Nos van a ahogar, nos
van a ahogar.
Ahí,
donde el absurdo
es el más triste soberano, 
y solo quedarán las lijas.
Ahí, donde la lucidez
no es derroche, y
los pétalos
carecen del filo de navajas
para afeitar
suspiros, de par en par,
con su vértigo bonito.

Fuimos apenas
la costera de una huella,
la costura de una estrella
de mar, pestañita en un lote
baldío. Apenas,
el preludio de un diamante,
arcoíris de aceite
embarrando el pavimento,
un desafiante chiflido, una coartada, un tambaleo.
Apenas,
un chingadazo
al hígado de lo improbable;
bien puesto, bien dado, mal repartido,
y colocado sin remordimiento, 
imposible
de corresponder.


martes, 17 de junio de 2014

Puta Madre (va de nuez)

Este poema, escrito en 2009 sale en mis 'Poemas Perrones pa' la Raza'. Su vigencia se muestra, hasta la fecha, inagotable.
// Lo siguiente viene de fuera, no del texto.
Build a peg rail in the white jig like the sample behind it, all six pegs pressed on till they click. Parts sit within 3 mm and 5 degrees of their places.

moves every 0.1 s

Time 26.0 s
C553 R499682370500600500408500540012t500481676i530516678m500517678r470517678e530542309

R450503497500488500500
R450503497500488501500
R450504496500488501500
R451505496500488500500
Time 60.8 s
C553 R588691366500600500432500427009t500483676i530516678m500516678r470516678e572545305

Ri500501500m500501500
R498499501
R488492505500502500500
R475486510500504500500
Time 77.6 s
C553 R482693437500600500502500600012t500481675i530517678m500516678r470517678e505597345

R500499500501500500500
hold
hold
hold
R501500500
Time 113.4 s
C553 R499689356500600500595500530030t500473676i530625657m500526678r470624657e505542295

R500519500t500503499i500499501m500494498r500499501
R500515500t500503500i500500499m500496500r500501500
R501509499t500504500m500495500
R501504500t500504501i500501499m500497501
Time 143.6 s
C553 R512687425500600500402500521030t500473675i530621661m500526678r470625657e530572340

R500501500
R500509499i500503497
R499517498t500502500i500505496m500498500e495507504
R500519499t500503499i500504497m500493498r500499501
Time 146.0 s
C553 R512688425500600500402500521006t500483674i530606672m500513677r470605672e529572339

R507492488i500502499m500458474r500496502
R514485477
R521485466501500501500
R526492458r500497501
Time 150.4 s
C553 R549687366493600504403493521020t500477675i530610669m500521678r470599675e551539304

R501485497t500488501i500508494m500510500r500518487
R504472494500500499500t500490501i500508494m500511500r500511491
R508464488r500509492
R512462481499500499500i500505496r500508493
Dense las tres. 



Al filo de la miel
se derriten constelaciones
y la ternura
es brutal.

hemos desafiado a las lámparas,
con tus pupilas mantequilla,
y la mar de fluorescencias
vacilando tus pestañas.

la quietud es un himno
pero hace tanto que no dejo de cantar.
mientras te preguntas cosas serias
que nada tienen que ver con el tiempo:

avionazo decapitados Pemex 
narcomenudeo secuestrados Telmex
walmart super k nicotina

defiendo el espacio,
cediendo el territorio,
y llueven flores de colores oscilantes,
y soñamos con rebeliones y semáforos rotos.

un beso quizás,
uno lejos del capital;
una caricia quizás,
una desprovista del pánico:

eta zetas afi
panchitos poetas malditos doritos
banco mundial fmi tlc

considero
que podría escribir
un tremendo poema 
de amor.
solo tomo café,
busco culpables
me fatiga la indignación, y
abrazo la angustia:

'colgó los tenis' 'cenan plomo' 'su último danzón'
crisis deuda inversión
duvalin coca cola ricolino inflación

yo soy menos,
tu más-turbas los rayos del sol;
yo soy más,
tu menos-precias lo inmediato:

pri pan prd 
jumex aeromex dvd
privatización inmigración importación

yo soy menos,
tu más-ticas mi sopa de letras;
yo soy más,
tu menos mal que no regresas:

mexicana mariguana springbreak
pgr pfp ddt
alpura silicona maizena

pero ya
da lo mismo,
y ni un segundo extra les ofrezco
ahora que tengo mil brazos
y sé bailar salsa.

ya
olvida mi nombre
ya
cancela mi servicio
ya
cierra la cortina
ya
borra mi historial:

televisa tv azteca mtv
madonna belanova ketamina
china cocaína china

doce meses sin intereses

-(credencial para votar)
ven, disfruta nuestras rebajas
-(credencial para votar)
doce
meses
sin 
intereses
-(credencial para votar).

Porque:
Al filo de la miel
se derriten constelaciones
y la ternura
es brutal.
que no me canso de tararear
odas a la dulzura, a ritmo de quebradita huasteca ciber-punk,
y de intercambiar mensajes cochinos con la diosa a través
de mi celular.

que no he cesado de
asombrarme
y perder

y perder

y perder

y perder

el aliento.


martes, 8 de abril de 2014

Tumbando caña



No seré
reivindicado. El olvido
tiene muelas
impunes, y
el hidrógeno sabe
guardar silencio,
como una tumba en primavera.
Pero si
alguna vez
has mordido un caramelo en la oscuridad,
ahora mismo
puedes conjurar cómo cruje
cualquier trozo del sol, cualquier
cristal tornasol, cómo cruje, mientras
irradia dulzura
a los dobleces de la lengua. Entonces
le has partido toda su perra madre al buda que encontraste en el camino, y conoces
la naturaleza del cronómetro, y
el vuelo de la golondrina.


viernes, 7 de febrero de 2014

martes, 14 de enero de 2014

A veces siento como que el Hubble me habla



Tu cabeza es una cítara. Justo ahora vibra, maremoto terciopelo de luces certeras. Ni la escuchas, solo retumba la voz sonámbula del público--las ansias de un testigo--que habla sin parar, por puro miedo a perderse en alguna infinitud.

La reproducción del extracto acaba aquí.